Oceans are a totally different story. To me it is obvious that their heat content is largely of geothermal origin.
“This mechanism makes it imo impossible for the GF through continental crust to have a large influence on the surface temperature.
My point was that if the energy from the Sun is sufficient to raise the temperature of the earth from absolute zero to say 255 K, (which is the assumption of “climate scientists” misusing the SB law), then starting with the Earth at at 35 K, that same energy will result in a final temperature of 290 K.
Just for a moment, assume that lithium requires 1 calorie to raise its temperature by 1 C. (It doesn’t, but it’s fairly close).
To raise the temperature from absolute zero to 255 K will require 255 cal.
Starting at 35 K, an input of 255 cal. will raise the temperature by 255 K also, resulting in a final temperature of 290 K.
I used lithium to avoid the complexities of phase changes in water.
If my assumptions or calculations are wrong, I would appreciate correction.
There is no need for a GHE which nobody can even describe properly.
Moon shows other wise.
https://www.diviner.ucla.edu/science
Night temperature is about 80K. Daytime temps go up to max. ~400K.
Day time temps. are roughly radiative balance temperatures. Once reached adding more energy will not increase the temperature any more, so this energy is “lost” for further surface heating.
Resulting avg. temp. for our moon ~197K.
On Earth we have the oceans. Maximum energy the sun delivers in a 24hr period is ~30 MJ/m^2. Barely enough to increase the temp. of a 7m water column 1K.
https://www.pveducation.org/pvcdrom/properties-of-sunlight/isoflux-contour-plots
Due to the seasonal warming/cooling sun only warms the upper few hundred meters a bit.
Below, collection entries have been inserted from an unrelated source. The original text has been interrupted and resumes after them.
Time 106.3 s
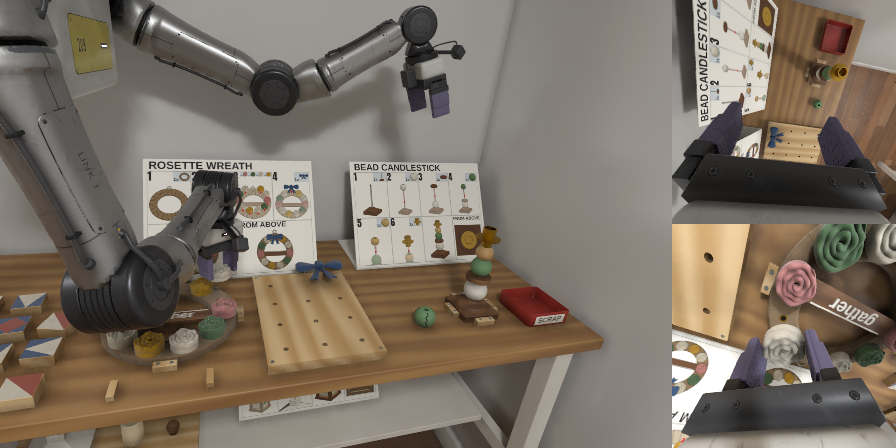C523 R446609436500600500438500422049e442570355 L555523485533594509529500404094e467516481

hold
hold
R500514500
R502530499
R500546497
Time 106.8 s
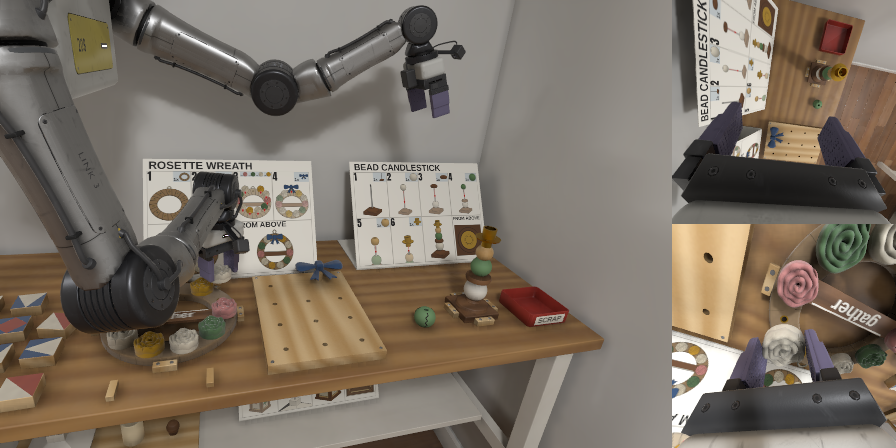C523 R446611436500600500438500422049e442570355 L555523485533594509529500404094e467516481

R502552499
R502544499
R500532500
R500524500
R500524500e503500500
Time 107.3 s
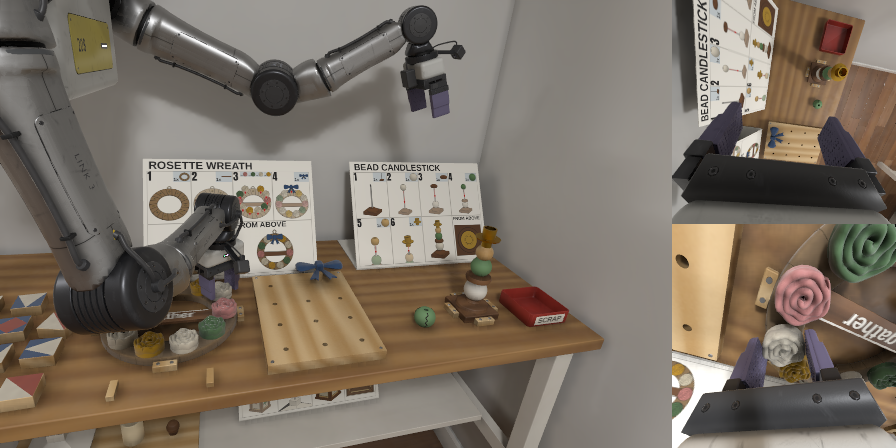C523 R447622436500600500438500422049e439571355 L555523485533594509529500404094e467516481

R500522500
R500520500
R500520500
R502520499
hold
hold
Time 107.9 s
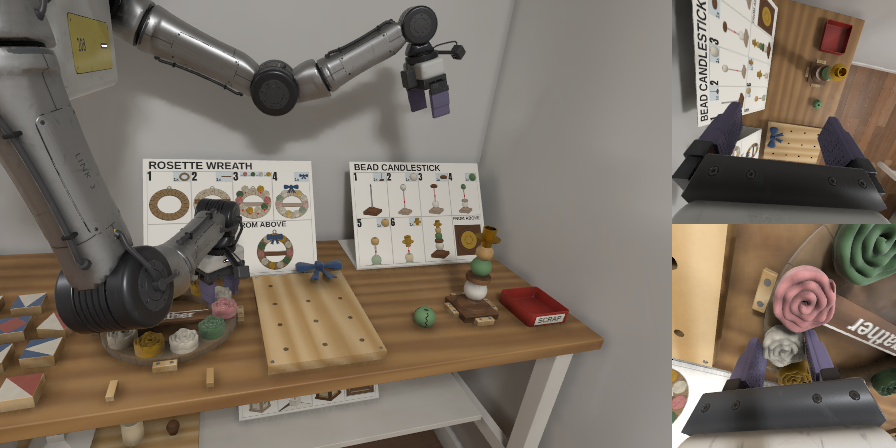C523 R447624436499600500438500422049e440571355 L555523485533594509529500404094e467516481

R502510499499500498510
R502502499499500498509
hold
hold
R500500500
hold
This is only possible because the deeper oceans have been pre-heated by geothermal.
See typical profile below.
“Once reached adding more energy will not increase the temperature any more, so this energy is “lost” for further surface heating.”
I assume this is where ΔT is balanced by ΔT^x (where for a black body “x” would be 4)?
Climate science doesn’t seem to realize that radiative losses represent a major negative feedback for daytime temperatures. At some point the ΔT from sun insolation is balanced by T^x radiative loss. At least I’ve never seen this in any radiation budget presentation in a recognizable form.
My understanding as well.
Lunar regolith warms up very rapidly and has a very low conductivity.
So radiative balance temps can be reached, especially given the low rotation rate of the moon.
On Earth (>70% ocean) we have very slow warming and high conductivity (and mixing), so radiative balance temperatures will not be reached.